Appellant, I.T., the mother, challenges a final judgment terminating her parental rights as to four of her five children, N.S., C.S., D.M.T., and I.A.V., at the request of appellee, the Department of Children and Families. On appeal, the mother raises several claims of error, only one of which merits further discussion. We write to address her contention that the use of videoconferencing equipment during the termination proceedings violated constitutional due process protections.1
Given the nature of the issue on appeal, the facts require little elaboration.

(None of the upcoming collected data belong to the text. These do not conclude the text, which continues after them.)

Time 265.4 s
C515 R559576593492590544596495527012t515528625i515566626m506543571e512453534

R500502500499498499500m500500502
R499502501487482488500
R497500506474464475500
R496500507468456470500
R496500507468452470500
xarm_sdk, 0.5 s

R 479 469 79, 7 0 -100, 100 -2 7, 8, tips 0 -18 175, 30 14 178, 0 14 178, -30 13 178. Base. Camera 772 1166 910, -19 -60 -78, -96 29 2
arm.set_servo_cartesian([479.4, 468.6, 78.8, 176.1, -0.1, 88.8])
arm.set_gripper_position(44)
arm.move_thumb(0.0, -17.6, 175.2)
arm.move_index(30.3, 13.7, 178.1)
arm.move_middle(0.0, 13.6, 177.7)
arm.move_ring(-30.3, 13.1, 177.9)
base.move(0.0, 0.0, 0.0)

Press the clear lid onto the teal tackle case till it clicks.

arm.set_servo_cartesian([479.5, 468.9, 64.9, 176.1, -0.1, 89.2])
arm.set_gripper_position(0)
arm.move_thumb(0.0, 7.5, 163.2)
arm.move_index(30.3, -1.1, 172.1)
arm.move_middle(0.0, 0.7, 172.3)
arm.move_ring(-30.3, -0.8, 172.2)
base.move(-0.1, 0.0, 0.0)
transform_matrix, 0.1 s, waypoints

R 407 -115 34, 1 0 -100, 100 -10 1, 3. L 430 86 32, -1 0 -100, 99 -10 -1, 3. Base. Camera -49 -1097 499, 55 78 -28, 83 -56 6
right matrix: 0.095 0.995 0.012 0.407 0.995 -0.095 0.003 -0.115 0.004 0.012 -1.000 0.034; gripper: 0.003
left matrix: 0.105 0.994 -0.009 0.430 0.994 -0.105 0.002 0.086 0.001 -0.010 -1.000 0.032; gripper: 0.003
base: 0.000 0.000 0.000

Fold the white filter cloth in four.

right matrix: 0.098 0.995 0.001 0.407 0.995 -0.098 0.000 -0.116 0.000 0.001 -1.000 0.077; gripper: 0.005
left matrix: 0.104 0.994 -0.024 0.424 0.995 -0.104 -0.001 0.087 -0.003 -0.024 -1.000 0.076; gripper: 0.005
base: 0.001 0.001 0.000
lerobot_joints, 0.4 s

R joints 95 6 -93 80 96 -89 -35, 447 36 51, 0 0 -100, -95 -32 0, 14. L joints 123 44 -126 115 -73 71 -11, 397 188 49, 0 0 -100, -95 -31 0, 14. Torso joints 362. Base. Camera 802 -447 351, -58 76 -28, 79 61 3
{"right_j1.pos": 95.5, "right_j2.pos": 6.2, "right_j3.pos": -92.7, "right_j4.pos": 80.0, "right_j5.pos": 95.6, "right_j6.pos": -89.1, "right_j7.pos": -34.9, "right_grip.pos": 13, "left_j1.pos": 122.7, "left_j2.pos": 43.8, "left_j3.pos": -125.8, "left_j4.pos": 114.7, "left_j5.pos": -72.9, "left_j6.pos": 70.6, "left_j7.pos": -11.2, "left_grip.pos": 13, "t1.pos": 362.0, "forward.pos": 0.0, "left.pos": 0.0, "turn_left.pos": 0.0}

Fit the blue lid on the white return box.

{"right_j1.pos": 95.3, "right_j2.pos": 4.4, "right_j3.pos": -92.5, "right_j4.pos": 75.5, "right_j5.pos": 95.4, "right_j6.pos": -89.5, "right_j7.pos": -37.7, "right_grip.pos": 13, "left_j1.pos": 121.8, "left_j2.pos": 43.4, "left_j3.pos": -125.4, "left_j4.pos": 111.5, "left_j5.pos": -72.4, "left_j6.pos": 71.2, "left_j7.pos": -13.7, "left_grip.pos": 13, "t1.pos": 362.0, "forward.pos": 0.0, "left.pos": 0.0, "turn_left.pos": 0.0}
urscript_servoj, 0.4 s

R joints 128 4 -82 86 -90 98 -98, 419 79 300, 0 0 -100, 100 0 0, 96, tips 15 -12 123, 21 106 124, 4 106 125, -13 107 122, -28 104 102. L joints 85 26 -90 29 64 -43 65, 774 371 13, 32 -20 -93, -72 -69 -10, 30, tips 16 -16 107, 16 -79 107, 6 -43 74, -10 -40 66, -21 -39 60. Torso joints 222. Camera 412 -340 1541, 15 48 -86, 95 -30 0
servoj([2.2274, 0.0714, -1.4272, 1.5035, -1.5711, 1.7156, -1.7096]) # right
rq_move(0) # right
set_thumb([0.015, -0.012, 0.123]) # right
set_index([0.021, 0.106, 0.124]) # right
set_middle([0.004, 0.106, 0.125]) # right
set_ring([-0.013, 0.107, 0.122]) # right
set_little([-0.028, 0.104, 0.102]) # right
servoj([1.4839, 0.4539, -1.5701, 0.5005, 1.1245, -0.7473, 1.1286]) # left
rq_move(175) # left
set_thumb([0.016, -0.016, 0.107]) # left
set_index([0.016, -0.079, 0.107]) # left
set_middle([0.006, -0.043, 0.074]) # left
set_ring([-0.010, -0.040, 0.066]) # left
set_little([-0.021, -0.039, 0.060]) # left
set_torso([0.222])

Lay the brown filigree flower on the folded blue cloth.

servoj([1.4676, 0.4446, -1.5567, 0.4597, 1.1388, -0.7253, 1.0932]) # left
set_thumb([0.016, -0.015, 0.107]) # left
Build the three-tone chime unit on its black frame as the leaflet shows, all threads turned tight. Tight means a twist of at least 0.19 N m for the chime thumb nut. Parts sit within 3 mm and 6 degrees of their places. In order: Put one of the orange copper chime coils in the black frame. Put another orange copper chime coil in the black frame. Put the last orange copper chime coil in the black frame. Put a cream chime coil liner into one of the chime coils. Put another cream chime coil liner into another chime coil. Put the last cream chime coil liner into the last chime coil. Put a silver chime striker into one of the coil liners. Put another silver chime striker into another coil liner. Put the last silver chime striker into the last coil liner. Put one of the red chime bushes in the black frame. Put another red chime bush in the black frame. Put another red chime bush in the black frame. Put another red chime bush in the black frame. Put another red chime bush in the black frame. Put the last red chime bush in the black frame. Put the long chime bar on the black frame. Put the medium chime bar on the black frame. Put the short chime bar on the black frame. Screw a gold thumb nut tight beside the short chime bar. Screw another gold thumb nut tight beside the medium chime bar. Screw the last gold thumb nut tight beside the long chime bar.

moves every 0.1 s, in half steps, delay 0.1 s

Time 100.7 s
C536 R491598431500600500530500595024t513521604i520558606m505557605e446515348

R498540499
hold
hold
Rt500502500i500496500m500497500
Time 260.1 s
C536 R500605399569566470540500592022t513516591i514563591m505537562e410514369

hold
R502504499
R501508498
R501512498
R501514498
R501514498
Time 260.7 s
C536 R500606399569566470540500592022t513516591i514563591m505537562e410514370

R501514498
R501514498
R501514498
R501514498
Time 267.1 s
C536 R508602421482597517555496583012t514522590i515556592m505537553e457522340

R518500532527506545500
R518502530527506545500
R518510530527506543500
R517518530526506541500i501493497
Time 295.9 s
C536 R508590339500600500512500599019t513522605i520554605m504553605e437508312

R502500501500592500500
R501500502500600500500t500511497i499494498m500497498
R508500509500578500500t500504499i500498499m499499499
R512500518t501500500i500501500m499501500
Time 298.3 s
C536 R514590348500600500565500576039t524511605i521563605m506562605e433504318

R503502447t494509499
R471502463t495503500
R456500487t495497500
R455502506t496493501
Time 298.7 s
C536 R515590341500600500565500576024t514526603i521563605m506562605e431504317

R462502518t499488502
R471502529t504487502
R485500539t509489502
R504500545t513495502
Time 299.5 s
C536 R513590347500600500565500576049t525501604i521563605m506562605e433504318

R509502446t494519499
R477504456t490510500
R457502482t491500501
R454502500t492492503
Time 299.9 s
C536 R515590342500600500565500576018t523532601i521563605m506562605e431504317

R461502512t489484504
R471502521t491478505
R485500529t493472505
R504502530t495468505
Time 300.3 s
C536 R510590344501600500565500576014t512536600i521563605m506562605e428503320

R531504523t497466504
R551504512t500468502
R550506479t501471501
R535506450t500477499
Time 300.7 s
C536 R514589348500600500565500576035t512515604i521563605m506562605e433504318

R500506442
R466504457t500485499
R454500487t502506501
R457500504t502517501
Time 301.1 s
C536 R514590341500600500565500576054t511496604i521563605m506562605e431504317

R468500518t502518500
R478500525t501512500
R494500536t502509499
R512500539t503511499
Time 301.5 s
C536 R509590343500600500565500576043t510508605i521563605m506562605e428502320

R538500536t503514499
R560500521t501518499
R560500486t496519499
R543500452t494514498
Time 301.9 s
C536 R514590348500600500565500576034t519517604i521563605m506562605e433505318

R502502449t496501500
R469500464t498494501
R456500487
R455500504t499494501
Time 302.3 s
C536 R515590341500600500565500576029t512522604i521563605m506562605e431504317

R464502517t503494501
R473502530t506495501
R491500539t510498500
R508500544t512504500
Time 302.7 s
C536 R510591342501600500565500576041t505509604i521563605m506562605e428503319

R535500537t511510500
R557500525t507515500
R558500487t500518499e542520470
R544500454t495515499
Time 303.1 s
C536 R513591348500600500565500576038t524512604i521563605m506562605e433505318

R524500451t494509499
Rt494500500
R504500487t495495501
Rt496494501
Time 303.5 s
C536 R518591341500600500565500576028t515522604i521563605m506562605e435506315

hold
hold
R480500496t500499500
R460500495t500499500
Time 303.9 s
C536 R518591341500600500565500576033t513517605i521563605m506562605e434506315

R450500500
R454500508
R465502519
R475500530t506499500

Confronted with a global pandemic, Chief Justice Charles Canady of the Florida Supreme Court issued a series of administrative orders directed at maintaining the operability and efficiency of the court system. As relevant to these proceedings, beginning in May of 2020, with the consent of the parties, circuit court judges were authorized to conduct termination of parental rights trials remotely. By the time I.T. proceeded to trial, the operative administrative order provided, in relevant part: "Termination of parental rights and juvenile delinquency cases shall be conducted remotely if ordered by the chief judge or the presiding judge or, if not, shall be conducted in person." In re: Comprehensive COVID-19 Emergency Measures for Florida Trial Courts, Fla. Admin Order No. AOS20-23, Amend. 9 (Fla. Feb. 17, 2021), (on file with Clerk, Fla. Sup. Ct.). In conformity with this prerogative, the trial court ordered the trial to occur remotely via the Zoom videoconferencing platform. At the conclusion of the trial, the lower court terminated the mother's parental rights. The instant appeal ensued.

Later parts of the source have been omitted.